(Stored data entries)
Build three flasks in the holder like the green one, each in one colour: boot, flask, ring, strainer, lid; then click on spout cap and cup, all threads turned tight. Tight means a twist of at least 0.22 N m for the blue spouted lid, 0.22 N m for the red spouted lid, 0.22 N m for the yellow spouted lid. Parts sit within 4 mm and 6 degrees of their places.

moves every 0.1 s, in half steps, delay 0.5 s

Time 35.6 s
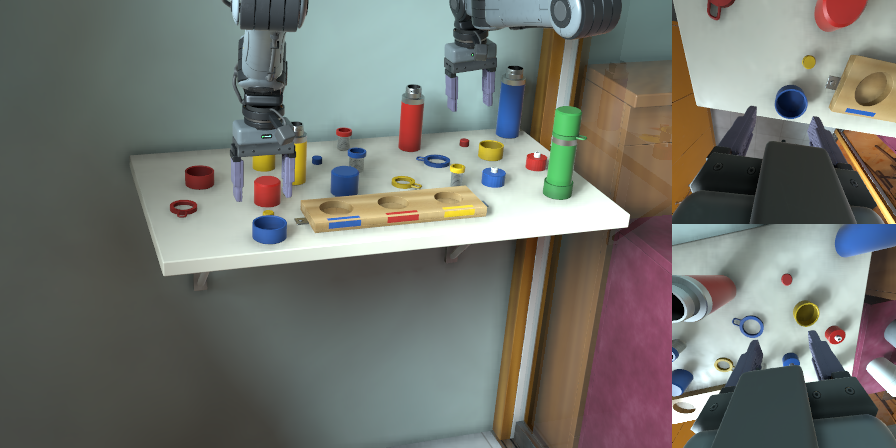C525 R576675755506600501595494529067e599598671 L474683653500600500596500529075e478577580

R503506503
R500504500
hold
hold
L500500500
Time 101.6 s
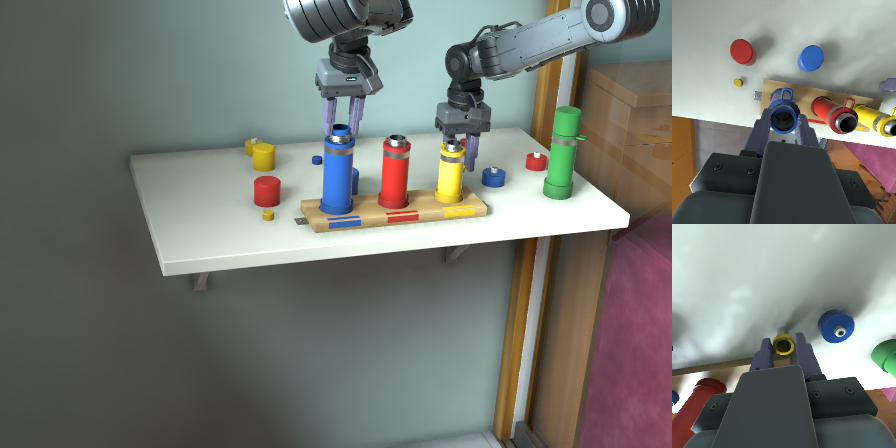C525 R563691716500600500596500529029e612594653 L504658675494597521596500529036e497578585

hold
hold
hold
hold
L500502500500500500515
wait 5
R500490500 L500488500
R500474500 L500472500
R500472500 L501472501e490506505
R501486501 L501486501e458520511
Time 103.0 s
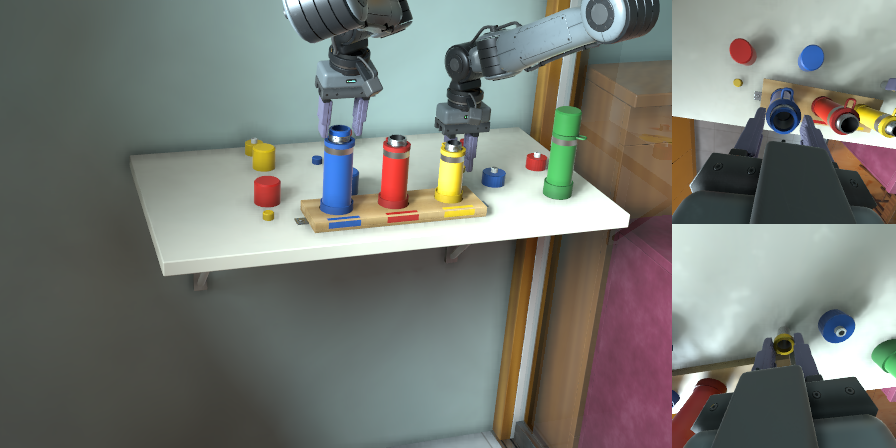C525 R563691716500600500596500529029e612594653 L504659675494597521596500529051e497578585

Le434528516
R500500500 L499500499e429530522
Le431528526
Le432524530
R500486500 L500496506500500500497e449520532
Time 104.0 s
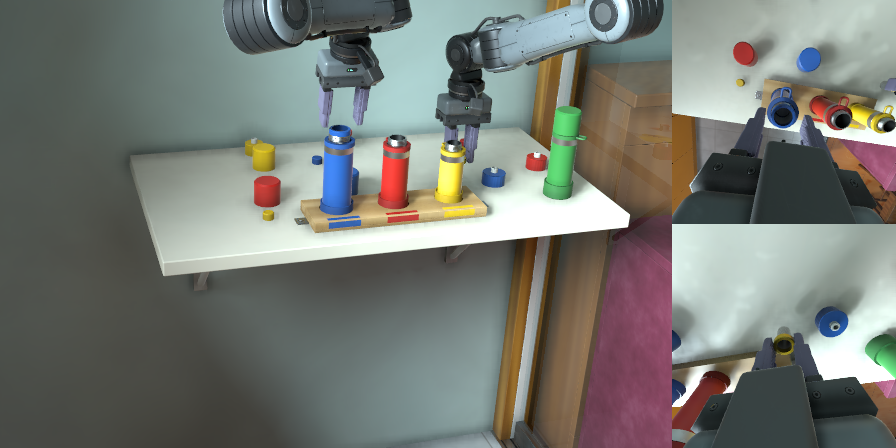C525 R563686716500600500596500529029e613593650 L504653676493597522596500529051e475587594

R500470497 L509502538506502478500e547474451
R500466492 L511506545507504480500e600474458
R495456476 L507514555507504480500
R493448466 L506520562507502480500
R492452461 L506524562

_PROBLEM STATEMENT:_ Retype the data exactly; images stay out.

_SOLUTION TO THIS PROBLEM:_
Build three flasks in the holder like the green one, each in one colour: boot, flask, ring, strainer, lid; then click on spout cap and cup, all threads turned tight. Tight means a twist of at least 0.22 N m for the blue spouted lid, 0.22 N m for the red spouted lid, 0.22 N m for the yellow spouted lid. Parts sit within 4 mm and 6 degrees of their places.

moves every 0.1 s, in half steps, delay 0.5 s

Time 35.6 s
C525 R576675755506600501595494529067e599598671 L474683653500600500596500529075e478577580

R503506503
R500504500
hold
hold
L500500500
Time 101.6 s
C525 R563691716500600500596500529029e612594653 L504658675494597521596500529036e497578585

hold
hold
hold
hold
L500502500500500500515
wait 5
R500490500 L500488500
R500474500 L500472500
R500472500 L501472501e490506505
R501486501 L501486501e458520511
Time 103.0 s
C525 R563691716500600500596500529029e612594653 L504659675494597521596500529051e497578585

Le434528516
R500500500 L499500499e429530522
Le431528526
Le432524530
R500486500 L500496506500500500497e449520532
Time 104.0 s
C525 R563686716500600500596500529029e613593650 L504653676493597522596500529051e475587594

R500470497 L509502538506502478500e547474451
R500466492 L511506545507504480500e600474458
R495456476 L507514555507504480500
R493448466 L506520562507502480500
R492452461 L506524562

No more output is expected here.